Los Angeles

Wow, LA ist wirklich abartig groß!! Allein schon die Autofahrt vom Flughafen zur Ausgehmeile in West Hollywood dauerte eine dreiviertel bis ganze Stunde – obwohl es doch auf der Karte so nah aussieht. Tja, man müsste sich mal den Maßstab der Karte ansehen. 😉 Geht man bei Google Maps nämlich auf Los Angeles zoomt dieses automatisch aus der Stadt heraus, um diese überhaupt mehr oder weniger vollständig abbilden zu können.

Am 7. März war es also soweit. Abends landete ich in LA, wo ich direkt von Benni in Empfang genommen wurde – was für ein Service! Es ging gleich weiter nach West Hollywood, wo wir uns mit Freunden von ihm in einer Bar trafen. Am nächsten Tag genossen wir das schöne Wetter und machten uns auf nach Santa Monica und Venice Beach. Ein Traum!!! Doch dieser auf der Karte so kurz erscheinende Spaziergang war dann doch tatsächlich 6 Meilen lang. Santa Monica ist ein ewig langer und unglaublich breiter Strand mit zahlreichen Beachvolleyballfeldern. Leider ergab sich aber gar nicht die Möglichkeit auch zu spielen. Auf dem Fuß-/Radweg finden sich zig Menschen auf ihren Longboards oder Beachcruisern oder natürlich joggend. Ein sportliches Völkchen also. Doch diese Promenade lädt auch wirklich dazu ein. Man kann sich sogar überall Longboards ausleihen. 🙂

Venice ist auch wunderschön und erinnert mit seinen Kanälen tatsächlich sehr an Venedig. Ja, ein Häuschen dort zu haben, wäre fein. Doch ich wage es nicht mal den Preis zu erfragen. 😉 Wer nach LA kommt, sollte diesem Stadtteil aber definitiv einen Besuch abstatten. Abends war dann übrigens noch einmal West Hollywood angesagt. Nachdem wir schön ausgeschlafen hatten, fuhren wir dann am Sonntag nach Pasadena, einem der ältesten Stadtteile unweit von Bennis Wohnung. Hier führte uns seine Mitbewohnerin Nancy zu einem super leckeren Laden, wo man Frozen Yoghurt mit den verschiedensten Geschmäckern und Toppings (Früchte, Soßen, etc.) bekommt. Nach dieser Stärkung schlenderten wir noch etwas durch die Straßen und gingen auch in einen Schuhladen, wo ich doch tatsächlich ein absolutes Schnäppchen machen konnte. 🙂 Abends fuhren wir noch zum Observatorium, um dort LA im Sonnenuntergang zu überblicken – ein Traum!

Am Montag musste Benni dann wieder arbeiten, weshalb ich mich auf eigene Faust (und auf seinem Fahrrad) auf in die Stadt nach Downtown machte. Da es mir dort allerdings zwischen all den Hochhäusern gar nicht soooo gut gefiel, fuhr ich bald weiter nach Hollywood. Auch hier wurde ich enttäuscht. Hollywood hat tagsüber wirklich rein gar nichts von all dem Glamour aus dem Fernsehen, sondern wirkt eher billig und ramschig! Deshalb fuhr ich auch hier alsbald wieder zurück zur Wohnung nach Glendale. Alles in allem war mein Ausflug aber auf jeden Fall lohnenswert. Gerade auf dem Weg von Downtown nach Hollywood kam ich an vielen wunderschönen Villen vorbei. 🙂 Die so kurz klingende Strecke war übrigens über 30 Meilen lang! Welcome to LA. An meinem letzten Tag machte ich noch einmal einen Radausflug nach East Pasadena und erkundete anschließend noch etwas Glendale.

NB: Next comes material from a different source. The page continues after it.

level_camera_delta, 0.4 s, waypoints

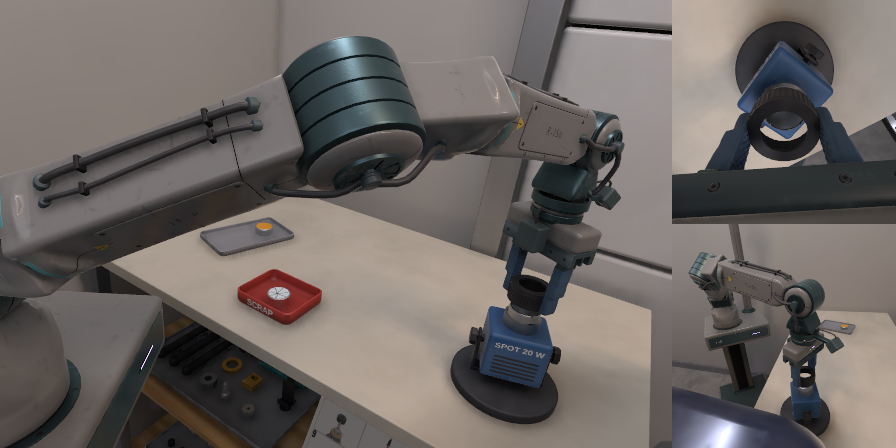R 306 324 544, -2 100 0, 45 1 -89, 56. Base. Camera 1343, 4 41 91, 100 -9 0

Morgens um 5h am Mittwoch hieß es dann auch schon wieder Abschied nehmen. Meine 2,5stündige Busfahrt brachte mich zum Flughafen und um 16h war ich schon in Mexiko, wo ich jetzt mit Kerstin und Halli unterwegs bin. Morgen geht es nach Guadalajara zur Uli. Juhu! Doch darüber berichte ich euch beim nächsten Mal.